It is bleak. No doubt about it, the current state of South Africans’ household finances is bleak.
And this is really not a good situation for aspiring homeowners.
The cost of living continues to climb and the past three years have seen finance costs soar, with the prime lending rate rising 4.75% since July 2020, states Leonard Kondowe, finance manager for Rawson Finance.
This has had a “significant impact” on consumer affordability and dramatically reduced the pool of qualified applicants on the home loan market. While banks are still eager to lend money to qualified buyers, they are not making the same offers they were a few months back.
“Lenders are hungry for qualified bond applicants at the moment. They are fighting for every client who meets their affordability criteria, which gives strong applicants a valuable bargaining chip during negotiations.”
Despite the hot competition, finance offers have “cooled to some degree”.
“We’re definitely not seeing big concessions like prime minus 1.5% on a regular basis as was the case before,” Kondowe says, adding that, currently, anything below prime “can be considered a good deal”.
Most offers are falling between prime and prime minus 0.45%.

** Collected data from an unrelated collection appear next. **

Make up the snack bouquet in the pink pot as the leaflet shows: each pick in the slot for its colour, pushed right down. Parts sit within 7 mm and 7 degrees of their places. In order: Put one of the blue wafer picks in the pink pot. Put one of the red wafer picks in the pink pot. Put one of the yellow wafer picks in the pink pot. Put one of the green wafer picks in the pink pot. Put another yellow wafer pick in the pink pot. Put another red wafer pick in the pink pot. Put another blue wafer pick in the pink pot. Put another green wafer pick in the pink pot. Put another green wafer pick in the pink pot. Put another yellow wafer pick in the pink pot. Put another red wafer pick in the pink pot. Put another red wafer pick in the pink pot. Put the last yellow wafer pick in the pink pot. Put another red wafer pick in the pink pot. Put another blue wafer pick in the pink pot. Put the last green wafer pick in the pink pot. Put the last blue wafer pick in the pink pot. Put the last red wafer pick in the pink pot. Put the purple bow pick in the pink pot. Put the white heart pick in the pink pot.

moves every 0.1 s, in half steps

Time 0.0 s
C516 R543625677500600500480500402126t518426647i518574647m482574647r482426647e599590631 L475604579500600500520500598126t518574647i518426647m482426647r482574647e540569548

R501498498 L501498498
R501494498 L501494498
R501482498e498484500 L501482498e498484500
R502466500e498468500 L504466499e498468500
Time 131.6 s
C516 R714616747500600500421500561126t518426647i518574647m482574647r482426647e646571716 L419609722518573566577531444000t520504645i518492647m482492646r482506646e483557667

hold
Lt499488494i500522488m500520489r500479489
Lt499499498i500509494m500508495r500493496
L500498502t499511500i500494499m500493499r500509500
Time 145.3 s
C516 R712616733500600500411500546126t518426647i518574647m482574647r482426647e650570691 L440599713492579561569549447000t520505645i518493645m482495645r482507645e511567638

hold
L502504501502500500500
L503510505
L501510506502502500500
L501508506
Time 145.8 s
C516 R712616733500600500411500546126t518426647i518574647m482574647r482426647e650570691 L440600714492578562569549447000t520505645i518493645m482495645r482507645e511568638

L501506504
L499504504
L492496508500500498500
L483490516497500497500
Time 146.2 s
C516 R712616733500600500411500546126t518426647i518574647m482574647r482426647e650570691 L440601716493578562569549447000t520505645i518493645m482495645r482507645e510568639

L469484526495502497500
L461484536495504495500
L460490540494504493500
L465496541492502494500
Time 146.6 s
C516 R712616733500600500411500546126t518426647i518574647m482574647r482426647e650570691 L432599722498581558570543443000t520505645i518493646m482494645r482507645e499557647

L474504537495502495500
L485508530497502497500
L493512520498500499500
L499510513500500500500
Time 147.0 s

Bonds of 100% to 105% are still available, but he notes that these inevitably come with less favourable interest rates. It is therefore recommended that prospective buyers save for a deposit, where possible, in order to secure the lowest possible interest rates and minimise their monthly repayments.
“We’re in a volatile economic situation right now. Interest rates could keep climbing for some time to come, which means it's important to think ahead in terms of affordability.”
Although banks do some of this work for buyers by taking interest rate fluctuations into account during their affordability assessments, Kondowe says it is not wise to rely on this alone.
Rather, buyers should ensure that their monthly repayments start off at a level where they can safely afford interest rate increases of at least another one or two percent. This can either be done by buying below their maximum qualified amount threshold, or by opting into a longer loan term of 30 years instead of the usual 20.
But just remember, the longer your loan term, the more interest one will pay over its lifetime.
“So I wouldn’t choose that option unless you’re confident you can put more than your minimum repayment in from early on. Going through the pre-qualification process is a great opportunity to run the numbers for various scenarios with the help of your bond originator and find the best – and most future-proof – finance structure for your needs.”
Echoing Kondowe’s concerns, Rhys Dyer, chief executive of ooba Home Loans, says affordability in the local residential property market remains of crucial concern to homebuyers – and affordability, in this context, is determined by how comfortably a buyer can afford their monthly repayments relative to their gross monthly income.
That said, he notes that debt levels among ooba’s homebuyers have yet to reach unsustainable levels.
“Home loan instalments as a percentage of gross income increased to only 20.3% in Q1 '23, comfortably below the industry benchmark of 30% of gross income.”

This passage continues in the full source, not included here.